In King v. Burwell, the Challengers Find Their Inner Bill Clinton

It depends on what the meaning of the word “such” is. — Bill Clinton (maybe, if he were a lawyer in King v. Burwell)

clinton

The word “such” is having its fifteen minutes of fame with the recent PPACA litigation. Much of the government’s narrow textual argument hinges on the word “such”: Yes, section 1401 makes subsidies available on an exchange “established by the State.” But in the absence of a state exchange, section 1321 provides for the federal government to establish “such Exchange.” That “such” (along with numerous other contextual and structural indicators) means that the federal exchange is the functional equivalent of a state exchange when state exchanges are referenced elsewhere in the statute, including in section 1401.

The challengers call this argument “preposterous.” (They say that right in a heading on page 22!) But by rejecting the government’s argument, the challengers run into their own problems when faced with the PPACA’s definition of a “qualified individual” eligible to enroll in an exchange. To get around this problem, the litigants invoke the quite unconvincing “Air Bud” method of statutory interpretation.
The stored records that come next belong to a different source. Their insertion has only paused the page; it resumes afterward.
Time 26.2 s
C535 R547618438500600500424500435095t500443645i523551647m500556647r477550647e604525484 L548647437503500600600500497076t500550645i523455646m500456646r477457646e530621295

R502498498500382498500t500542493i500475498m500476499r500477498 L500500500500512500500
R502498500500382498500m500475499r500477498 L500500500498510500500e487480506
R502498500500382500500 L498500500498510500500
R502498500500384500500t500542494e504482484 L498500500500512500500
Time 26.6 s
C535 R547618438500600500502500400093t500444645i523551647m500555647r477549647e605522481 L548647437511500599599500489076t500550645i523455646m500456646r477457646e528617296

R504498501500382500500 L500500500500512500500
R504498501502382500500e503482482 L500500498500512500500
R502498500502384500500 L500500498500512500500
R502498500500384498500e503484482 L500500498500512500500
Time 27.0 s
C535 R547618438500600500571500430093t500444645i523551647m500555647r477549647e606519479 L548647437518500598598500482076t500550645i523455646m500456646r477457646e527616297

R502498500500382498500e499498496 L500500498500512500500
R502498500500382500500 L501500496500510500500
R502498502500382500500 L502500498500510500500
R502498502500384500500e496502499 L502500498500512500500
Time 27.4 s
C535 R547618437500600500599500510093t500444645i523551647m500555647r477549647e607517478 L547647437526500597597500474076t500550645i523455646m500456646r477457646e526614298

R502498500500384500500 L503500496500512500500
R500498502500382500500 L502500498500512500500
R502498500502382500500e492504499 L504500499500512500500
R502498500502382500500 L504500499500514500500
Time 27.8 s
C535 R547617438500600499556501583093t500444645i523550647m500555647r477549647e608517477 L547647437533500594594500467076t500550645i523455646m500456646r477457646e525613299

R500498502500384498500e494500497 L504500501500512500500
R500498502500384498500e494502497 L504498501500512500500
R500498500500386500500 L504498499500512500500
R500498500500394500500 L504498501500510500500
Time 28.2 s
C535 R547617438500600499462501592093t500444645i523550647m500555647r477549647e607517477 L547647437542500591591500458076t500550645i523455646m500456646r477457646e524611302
But the masterminds behind these challenges—Jonathan Adler and Michael Cannon—go a different route in their amicus brief. They know better than to adopt the “Air Bud” canon. Instead, they do this:

AdlerCannonSuch

See what they did there? When the meaning and function of the federal exchanges is being discussed in connection with the section 1321 creation of federal exchanges and the section 1401 provisions for subsidies, the word “such” does not create a functional equivalence between state exchanges and federal exchanges.

But when the contextual hurdle of “qualified individuals” needs clearing, “such” becomes a powerful word. The requirements for enrollment that appear limited to state exchanges are brushed aside because section 1321 provides for federal exchanges to have “such” requirements. The strength of “such” ebbs and flows, depending on whether it supports or conflicts with the chosen interpretation. This is the essence of statutory isolationism. Is there a benefit that accrues to individuals on state exchanges? Then “such” can’t make that benefit available on federal exchanges. But is there a burden? Then “such” does the job.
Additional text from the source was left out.